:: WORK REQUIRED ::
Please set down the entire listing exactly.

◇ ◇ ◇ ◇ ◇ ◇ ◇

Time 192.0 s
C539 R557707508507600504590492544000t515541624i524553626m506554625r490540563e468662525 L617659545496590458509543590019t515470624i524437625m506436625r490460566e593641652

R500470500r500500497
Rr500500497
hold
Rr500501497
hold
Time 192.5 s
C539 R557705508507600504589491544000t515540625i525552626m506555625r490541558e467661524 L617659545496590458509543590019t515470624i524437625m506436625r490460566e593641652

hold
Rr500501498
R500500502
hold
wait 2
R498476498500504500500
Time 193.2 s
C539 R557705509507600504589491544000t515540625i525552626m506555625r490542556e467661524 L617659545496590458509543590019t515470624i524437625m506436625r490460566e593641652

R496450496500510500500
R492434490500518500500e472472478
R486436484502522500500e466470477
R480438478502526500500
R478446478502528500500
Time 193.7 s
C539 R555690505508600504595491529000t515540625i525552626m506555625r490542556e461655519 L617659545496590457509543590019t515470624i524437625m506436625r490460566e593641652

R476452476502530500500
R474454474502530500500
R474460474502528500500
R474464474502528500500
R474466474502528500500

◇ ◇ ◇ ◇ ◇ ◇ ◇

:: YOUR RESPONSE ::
Time 192.0 s
C539 R557707508507600504590492544000t515541624i524553626m506554625r490540563e468662525 L617659545496590458509543590019t515470624i524437625m506436625r490460566e593641652

R500470500r500500497
Rr500500497
hold
Rr500501497
hold
Time 192.5 s
C539 R557705508507600504589491544000t515540625i525552626m506555625r490541558e467661524 L617659545496590458509543590019t515470624i524437625m506436625r490460566e593641652

hold
Rr500501498
R500500502
hold
wait 2
R498476498500504500500
Time 193.2 s
C539 R557705509507600504589491544000t515540625i525552626m506555625r490542556e467661524 L617659545496590458509543590019t515470624i524437625m506436625r490460566e593641652

R496450496500510500500
R492434490500518500500e472472478
R486436484502522500500e466470477
R480438478502526500500
R478446478502528500500
Time 193.7 s
C539 R555690505508600504595491529000t515540625i525552626m506555625r490542556e461655519 L617659545496590457509543590019t515470624i524437625m506436625r490460566e593641652

R476452476502530500500
R474454474502530500500
R474460474502528500500
R474464474502528500500
R474466474502528500500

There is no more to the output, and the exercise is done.